Israel bans Nobel poet Grass

ISRAEL has promised to bar Nobel Prize-winning German author Gunter Grass from its territory, after he published a controversial poem claiming that the country “endangers an already fragile world peace.”

The poem referred to the possibility that an Israeli strike on Iran could “annihilate the Iranian people.”
Prime Minister Benjamin Netanyahu released a statement saying: “Gunter Grass’s shameful moral equivalence between Israel and Iran, a regime that denies the Holocaust and threatens to annihilate Israel, says little about Israel and much about Mr Grass.”
Referring to Grass’ admission in 2006 that he had been an SS soldier, Netanyahu said: “For six decades, Mr. Grass hid the fact that he had been a member of the Waffen SS. So for him to cast the one and only Jewish state as the greatest threat to world peace and to oppose giving Israel the means to defend itself is perhaps not surprising.”

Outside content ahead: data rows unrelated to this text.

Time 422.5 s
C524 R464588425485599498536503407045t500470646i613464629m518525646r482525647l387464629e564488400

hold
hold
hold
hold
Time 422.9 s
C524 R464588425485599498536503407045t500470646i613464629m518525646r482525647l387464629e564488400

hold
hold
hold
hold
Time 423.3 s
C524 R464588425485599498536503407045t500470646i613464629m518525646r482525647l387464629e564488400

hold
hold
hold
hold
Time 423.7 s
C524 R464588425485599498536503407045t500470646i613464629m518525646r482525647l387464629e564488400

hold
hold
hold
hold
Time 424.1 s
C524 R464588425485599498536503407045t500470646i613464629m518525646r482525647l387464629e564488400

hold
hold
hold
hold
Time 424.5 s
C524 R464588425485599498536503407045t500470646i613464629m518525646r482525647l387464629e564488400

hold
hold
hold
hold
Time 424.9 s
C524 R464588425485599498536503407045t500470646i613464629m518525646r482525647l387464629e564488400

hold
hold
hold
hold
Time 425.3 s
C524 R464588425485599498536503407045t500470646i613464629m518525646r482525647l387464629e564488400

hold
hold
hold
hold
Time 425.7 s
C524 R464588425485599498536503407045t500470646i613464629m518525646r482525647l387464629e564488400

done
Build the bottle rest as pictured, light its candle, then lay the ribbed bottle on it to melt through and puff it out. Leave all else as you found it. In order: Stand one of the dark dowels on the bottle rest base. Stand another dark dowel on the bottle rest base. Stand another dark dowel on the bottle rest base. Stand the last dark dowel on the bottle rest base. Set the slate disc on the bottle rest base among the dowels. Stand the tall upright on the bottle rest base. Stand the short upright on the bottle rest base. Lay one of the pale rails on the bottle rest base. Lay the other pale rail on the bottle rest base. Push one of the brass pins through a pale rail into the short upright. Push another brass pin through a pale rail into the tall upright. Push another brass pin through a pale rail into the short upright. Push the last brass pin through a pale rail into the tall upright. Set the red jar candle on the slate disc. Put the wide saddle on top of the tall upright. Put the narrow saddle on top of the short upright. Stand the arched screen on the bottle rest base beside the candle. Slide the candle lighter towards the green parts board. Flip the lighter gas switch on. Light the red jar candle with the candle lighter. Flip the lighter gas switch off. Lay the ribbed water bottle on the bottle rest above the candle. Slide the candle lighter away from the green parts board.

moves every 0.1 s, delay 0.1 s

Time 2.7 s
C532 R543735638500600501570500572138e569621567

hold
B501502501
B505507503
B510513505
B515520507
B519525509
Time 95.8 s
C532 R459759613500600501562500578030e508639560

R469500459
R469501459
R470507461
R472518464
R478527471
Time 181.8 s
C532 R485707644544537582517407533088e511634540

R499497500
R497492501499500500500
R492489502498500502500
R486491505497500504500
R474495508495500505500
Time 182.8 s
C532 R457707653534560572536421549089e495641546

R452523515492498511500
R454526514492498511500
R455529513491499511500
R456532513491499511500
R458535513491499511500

Israel’s literary community joined the criticism. The Hebrew Writers’ Association claimed in a statement that Grass’ “terrible statement cast a dark shadow over all of his writings.”
Interior Minister Eli Yishai, who took the decision to bar the writer, said he did so because of his “attempt to inflame hatred against the State of Israel and people of Israel.”
But while Yishai’s ban brought him applause from some, Israel’s leading expert on Israel-Germany relations believes it may have backfired. Moshe Zimmerman, who is currently monitoring the German response to the poem from Hamburg, told The AJN that while condemnation of Grass was at first almost universal in Germany, Israel’s response has brought a surge of sympathy for the writer. It broke the consensus belief that he was in the wrong, and opened up a public discussion about whether or not Israel has treated him fairly, said Zimmerman, head of Hebrew University’s Richard Koebner Minerva Centre for German History.
“The Israeli reaction did a disservice for those fighting for Israel and protecting Israel,” he said.